"Ezanville : sa culture du cannabis le conduit en prison" par Le parisien
Ici, nous évoluons dans un cas de figure ou l’interpelé avait quand même fait son beurre avec de la Weed (66 200 euros saisis + une Mercedes classe C). Cette histoire est significative du fait qu’il y a de plus en plus de gens qui cultivent du cannabis en France au stade de développer de la bonne qualité en quantités suffisante pour assurer conso et revente. C’est une alternative au marché noir classique (résine) dominé par la pègre et, je suis obligé de le rappeler, par quelques flics ripoux. C’est aussi l’occasion de contredire celles et ceux qui accusent la justice de laxisme et de ne jamais punir assez ! Bref, tout cela pour dire que l’on ferait mieux de légaliser et d’encadrer la pratique ... à moins de vouloir mettre tout un pan de la population en camp de concentration. On estime à 300 000 le nombre de cannabiculteurs en France dont plus de la moitié pour assurer leur seule consommation (pas d’intérêts financiers convoités). Lequel des deux argent est le plus sale ? Celui que Daesh se fait avec le shit ? Ou celui de Christian Dupont qui fait pousser sa weed dans son placard et entasse ses fringues sur un fauteuil ? Et qui ne demanderait qu’à pouvoir payer des impôts ... en échange d’avoir la paix. 3 ans, dont deux fermes, c’est quand même cher payé, non ? J’entends d’avance parmi nos détracteurs, des gens hurler que non ... ce n’est pas assez ! Lui ôter tout son argent "mal acquis" est déjà une lourde sanction mais pourquoi l’enfermer, les petits consommateurs-trafiquants de Weed ne sont pas des gangsters, au contraire, ils essayent même d’échapper au milieux tenu par les gangsters en produisant leur propre herbe.

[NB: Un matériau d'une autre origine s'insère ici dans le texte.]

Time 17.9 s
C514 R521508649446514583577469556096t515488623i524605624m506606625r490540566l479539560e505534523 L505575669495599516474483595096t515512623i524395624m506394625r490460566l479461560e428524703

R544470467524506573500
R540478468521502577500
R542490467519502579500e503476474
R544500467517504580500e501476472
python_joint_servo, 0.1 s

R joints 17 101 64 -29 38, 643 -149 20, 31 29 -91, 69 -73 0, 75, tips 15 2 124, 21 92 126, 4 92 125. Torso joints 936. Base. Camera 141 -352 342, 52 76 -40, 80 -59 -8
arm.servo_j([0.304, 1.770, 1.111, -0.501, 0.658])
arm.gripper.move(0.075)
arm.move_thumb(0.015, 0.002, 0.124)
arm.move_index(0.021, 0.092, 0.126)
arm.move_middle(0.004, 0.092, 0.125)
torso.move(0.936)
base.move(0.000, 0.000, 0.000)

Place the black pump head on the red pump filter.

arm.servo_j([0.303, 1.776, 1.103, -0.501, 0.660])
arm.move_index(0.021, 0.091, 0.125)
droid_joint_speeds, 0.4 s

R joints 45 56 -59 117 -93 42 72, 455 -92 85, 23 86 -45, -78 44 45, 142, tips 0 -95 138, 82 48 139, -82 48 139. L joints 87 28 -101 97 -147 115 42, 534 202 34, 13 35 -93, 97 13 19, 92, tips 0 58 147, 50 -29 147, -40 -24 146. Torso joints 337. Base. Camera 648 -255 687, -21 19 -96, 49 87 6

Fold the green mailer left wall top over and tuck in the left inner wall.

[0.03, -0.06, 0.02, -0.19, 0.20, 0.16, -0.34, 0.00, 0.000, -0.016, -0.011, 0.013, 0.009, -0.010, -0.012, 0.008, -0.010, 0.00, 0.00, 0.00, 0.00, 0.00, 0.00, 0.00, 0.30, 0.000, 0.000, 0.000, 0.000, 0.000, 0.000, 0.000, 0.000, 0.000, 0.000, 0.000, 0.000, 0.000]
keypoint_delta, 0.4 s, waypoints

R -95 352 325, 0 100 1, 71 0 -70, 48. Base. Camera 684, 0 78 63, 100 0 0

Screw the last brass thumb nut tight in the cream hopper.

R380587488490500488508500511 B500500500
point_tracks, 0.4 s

Par Sébastien Roselé, publié le 22 août 2016, 19h08 | MAJ : 22 août 2016, 19h08
Ezanville : sa culture du cannabis le conduit en prison
Illustration. Un homme de 52 ans faisait pousser du cannabis dans une chambre du domicile de son ex-compagne. Alors que son casier judiciaire était vierge, il a été condamné à un total de trois ans de prison dont deux ans fermes.
Un trafic qualifié d’« artisanal ». Ce lundi, avec sa colocataire et un client, un homme de 52 ans était jugé pour trafic de cannabis au tribunal de Pontoise. Il a été condamné à deux ans de prison ferme et un an avec sursis.
Depuis 2012, il avait installé dans une chambre de l’appartement de son ex-compagne à Ézanville, une plantation de cannabis qu’il gérait d’une main de maître. Une habileté saluée par la juge. « C’est dommage que vous ayez cultivé quelque chose d’illicite car vous tenez très bien votre comptabilité. »
Il consommait la moitié de sa production. Le reste, il le vendait à trois clients seulement. « On est sur un marché de niche, un peu comme les parfums, a commenté la procureure. On produit de la qualité et on vend à des clients privilégiés. » Lors de l’arrestation du quinquagénaire le 11 juillet, les gendarmes ont saisi sa Mercedes classe C et 2 200 € en espèces. Sur ses comptes, les gendarmes ont trouvé 12 000 € alors qu’il ne touche que 500 € de RSA par mois.
Didier a commencé à fumer du cannabis après un grave accident de moto survenu en 1981. « J’avais de grosses douleurs au dos. Je prenais douze cachets par jour. Le cannabis atténuait mes douleurs et m’aidait à dormir. » Mais ce n’est qu’en 2013 qu’il fait sa première récolte. Il a rencontré sa compagne, avec laquelle il a eu une fille, en 1985. Ils se sont séparés en 2003. Mais depuis 2012, elle l’héberge.
Sur ses comptes à elle, les gendarmes ont trouvé un total de 42 000 €. Considérant qu’elle était complice, elle a été condamnée à 18 mois de prison dont 10 avec sursis mais elle a été laissée libre. Son argent a été confisqué. Seul un des trois clients du trafiquant à être poursuivi, un cuisinier de 33 ans, condamné à 8 mois avec sursis. En plus de ses deux ans de prison ferme, le gérant du trafic a vu tout son argent et sa Mercedes confisqués. Aucun des trois prévenus n’avait jamais été condamné.